An adhesive agent was coated by a coater on one surface of the polarizing film obtained in (b). After the film was dried at 110° C. for five minutes, the polycarbonate film in (c) was laminated on the film by a laminator. Subsequently an adhesive layer was formed on the other side of the polarizing film and a polycarbonate film was then laminated on the layer. Then it was dried at room temperature for 24 hours or more, at 40° C. for 24 hours, and further at 70° C. for 48 hours, to obtain a multi-layered polarizing sheet.

(f) Test for Strength

The polarizing sheet that was obtained was placed in a vacuum drier and dried sufficiently at 120° C. for three hours. It was drilled to form a hole with a diameter of 2 mm. The margin of the hole was observed by using an optical microscope. A sheet of which the polarizing film layer had fine cracks was selected to make a test sample. A screw was passed through the hole of the sample and pressed with a constant torque. It was dried under vacuo for four hours or more. The ratio at which the fine crack grew to be a visible crack was checked. As a result, five out of eighty samples (6%) showed the growth of the crack.

Comparative Example 1

A polarizing film was obtained by the same procedures as in (b) in Example 1, except for using a PVA film having a grade of a lower molecular weight than that of the film used in Example 1 [manufactured by Kuraray Co. Ltd., trade name: VF-P#7500, weight average molecular weight by PVA standard: 113,000 (84,000 by POE standard)]. Subsequently, it was treated by the same procedures as in (c)-(e) in Example 1 to obtain a polarizing sheet. The test for the strength of this polarizing sheet was performed by the same method as in (f) in Example 1. It showed that the growth of the crack was at the ratio of seven in forty samples (18%).

Example 2

A laminated body was produced by the same procedures as in (b)-(e) in Example 1, except for using a polycarbonate film which was 300 μm thick (manufactured by Mitsubishi Gas Chemical Co. Ltd.) as a transparent plastic material. The laminate sample produced was punched to form circles with a diameter of 82 mm each. They were bending-processed to 8 R (a spherical radius of 65 mm) by a vacuum former. They were again punched to form circles with a diameter of 75 mm to give samples for an injection test. A melted polycarbonate was injected from the dented side to form a lens. Ten Samples of the lens were made. They were visually observed, and showed no crack in the polarizing layer.

Comparative Example 2

A multi-layered polarizing sheet was made by the same procedures as in Comparative Example 1, except for using a polycarbonate film which was 300 μm thick as a transparent plastic material. Cracks were observed in the polarizing layer in the six of ten samples (60%).

INDUSTRIAL APPLICABILITY

The multi-layered polarizing sheet of the present inventions is used for a non-glaring material, such as sunglasses, goggles, etc., a liquid crystal display, etc.

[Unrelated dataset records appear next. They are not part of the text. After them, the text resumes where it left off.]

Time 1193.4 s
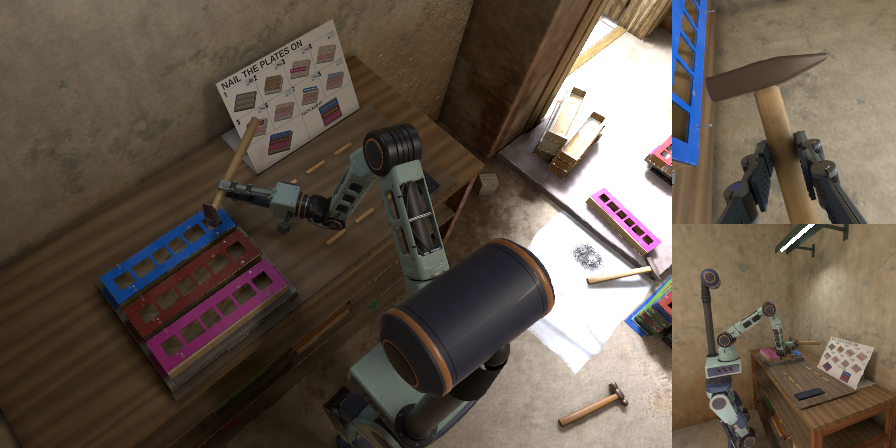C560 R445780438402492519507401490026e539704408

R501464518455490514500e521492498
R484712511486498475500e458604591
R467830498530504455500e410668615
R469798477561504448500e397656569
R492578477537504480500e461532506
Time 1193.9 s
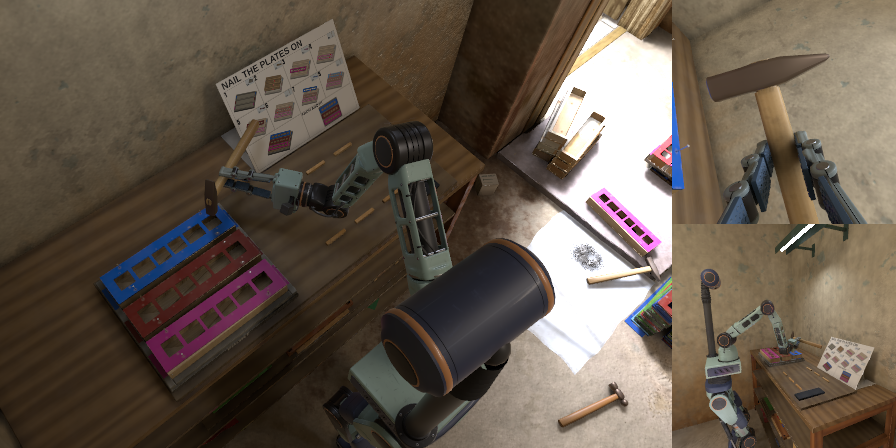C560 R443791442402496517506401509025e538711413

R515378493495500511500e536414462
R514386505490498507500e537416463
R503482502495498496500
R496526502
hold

BRIEF EXPLANATION OF THE DRAWINGS

FIG. 1 shows the relationship between the molecular weight and the strength of the PVA used in Example 1.

FIG. 2 shows the relationship between the molecular weight and the strength of the PVA used in Comparative Example 1.

Claims

1. A multi-layered polarizing sheet comprising a laminated body in which a polarizing layer consisting of a polarizing film is held between two transparent plastic materials and is adhered to them, wherein the polarizing layer is produced by dyeing a film made of a poly(vinyl alcohol) and the like having a weight average molecular weight of 150,000-500,000 and by extending it.

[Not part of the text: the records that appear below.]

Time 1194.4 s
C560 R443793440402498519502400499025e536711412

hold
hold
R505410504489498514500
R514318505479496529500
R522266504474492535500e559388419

2. The multi-layered polarizing sheet of claim 1, wherein the transparent plastic materials are made of polycarbonate.

3. The multi-layered polarizing sheet of claim 1, wherein the film of a poly(vinyl alcohol) is extended by 3-5 times after dyeing.

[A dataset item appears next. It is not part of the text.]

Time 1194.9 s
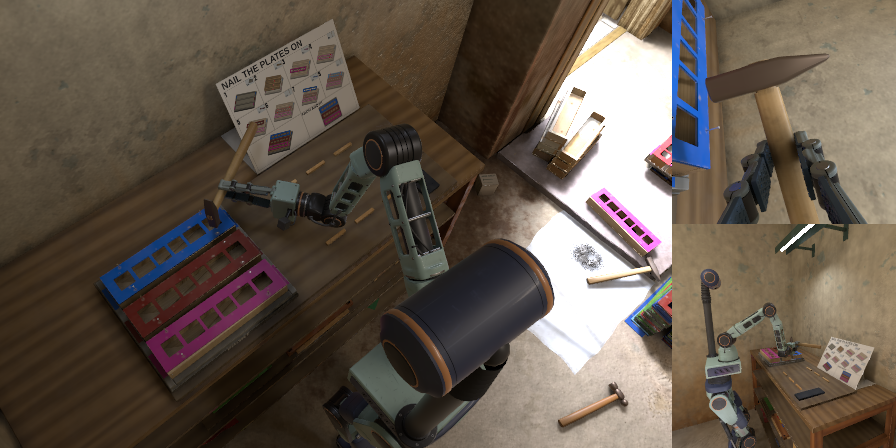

4. The multi-layered polarizing sheet of claim 1, wherein the transparent plastic materials and polarizing film are adhered to with a two-liquid-type heat-curable polyurethane resin consisting of a polyurethane prepolymer and a curing agent.

5. A non-glaring product which is produced by using the multi-layered polarizing sheet of claim 1.

6. The non-glaring product of claim 5 that are sunglasses or goggles.

7. A polarizing sheet for a liquid-crystal display which is produced by using the multi-layered polarizing sheet of claim 1.